Security issues? Probably some but so far not identified yet. However when I tried fuzzing it, the fuzzer got crashed by litheweb %) (litheweb was not impressed).
As I'm writing a web server as well (just for hobby, won't be big and professional like nginx), I did glance at Nxweb's code a few months ago. It's pretty hard to grasp, and I consider myself to be a pretty experienced C programmer. Hard to grasp code usually raises some red flags, security wise. It does perform well, though, and has some pretty interesting ideas. It is well worth looking, even if for learning a thing or two.
The Reddit thread for Nope.c is generating a lot of constructive criticism. It ranges from stylistic issues to security issues to architectures issues. Nope's author might learn a lot of stuff and have a lot of fun -- I sure did when writing my own.
Why wouldn't one write something like that directly as an httpd or nginx module? You get fastest possible C http server, together with a very good utility library and just need to write your own routing and handling functions. I mean, why rewrite the server component when you can just use an existing one? I can see not wanting to use one of the CGI interfaces for maximum performance (and ultimate fun), but there's very little point in rewriting the http(s) handling yet again.

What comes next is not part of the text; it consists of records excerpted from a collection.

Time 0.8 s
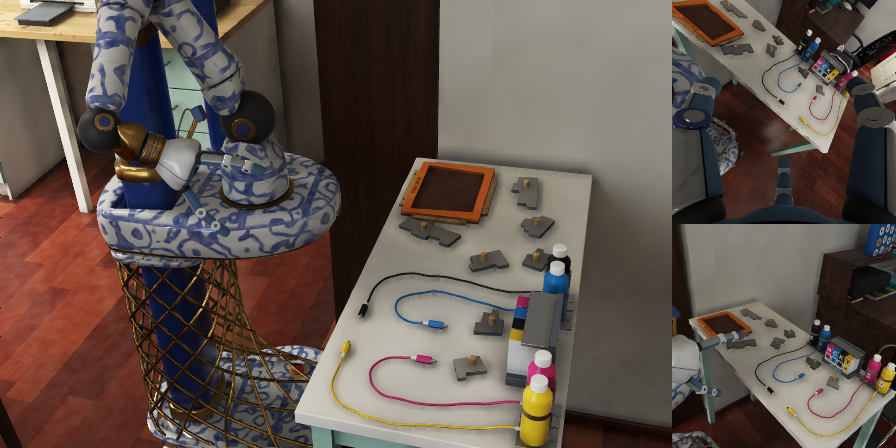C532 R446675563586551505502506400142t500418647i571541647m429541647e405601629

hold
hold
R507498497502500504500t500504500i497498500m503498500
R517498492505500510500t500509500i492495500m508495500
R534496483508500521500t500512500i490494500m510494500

When you cross-posted this from reddit you forgot to retain the context:
I am the developer behind nope.c: an ultra-lightweight network application platform for C language. It's early days, so, could I have some feedback please? Thanks. And, yes, the website is hosted runs on nope.c.

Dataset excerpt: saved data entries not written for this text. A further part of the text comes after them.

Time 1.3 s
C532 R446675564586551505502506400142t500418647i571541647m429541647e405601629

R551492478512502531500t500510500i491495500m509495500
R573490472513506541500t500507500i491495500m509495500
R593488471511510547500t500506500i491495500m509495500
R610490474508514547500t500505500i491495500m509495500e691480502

Sure it's buggy as hell, but it doesn't actually matter yet because the author isn't presenting it as more developed than it is.
Looks great! You might want to fix the "node.c" that appears on a few pages (for instance the documentation), and limit the maximum value one can input into your factors calculator.
It tries to copy a buffer of 1024 byte (max) into a buffer of 512 bytes (by executing a request with an URL longer than 512 bytes).
It also runs 15 children process and use blocking socket, meaning that it's easily "DoS'able".
The overall code seems very "unsecure" and poorly designed.